When we backtrack to the last two clauses there is a choice between the second and the third clause, so again a abcktrack point is created, this time to the third clause, and then the second clause is executed.
As mentioned before the second clause will fail in the not(father("Sue", "John")) call, when this happens we will again backtrack to where the latest backtrack point says, i.e. to the third runGoal clause. The third clause is the last clause so here we don't have a choice point and therefore we do not have any more backtrack points left.
The third clause will execute as described above and runGoal will return to then run() clause, and with no more backtrack points run() will finish and eventually the entire program will finish.
Notice that we backtracked two times in this program:
- The first time we backtracked back into a predicate that had already returned one time, and therefore a single call to runGoal returned twice to run
- The second backtrack was from the nested call to father in the secon runGoal clause to the third runGoal clause.

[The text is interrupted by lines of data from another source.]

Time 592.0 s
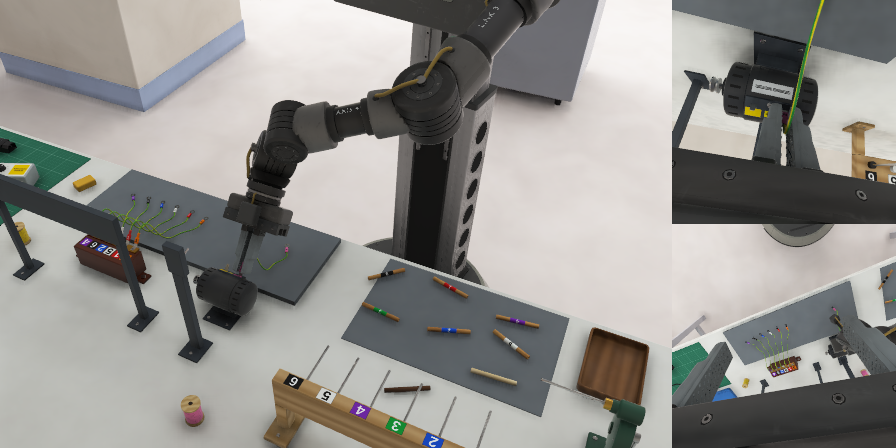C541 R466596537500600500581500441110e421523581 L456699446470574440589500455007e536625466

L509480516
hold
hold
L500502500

- Calls can succeed or fail.
- Whenever there is a choice point a backtrack point is created to the second choice and the first choice is pursuited.
- When a predicate fails program control is backtracked to the latest backtrack point.
- Backtrack may "jump" out from nested calls
- Backtracking may also "jump" back into already succeeded calls
- So as a result of backtracking a certain predicate call may succeed/return several times.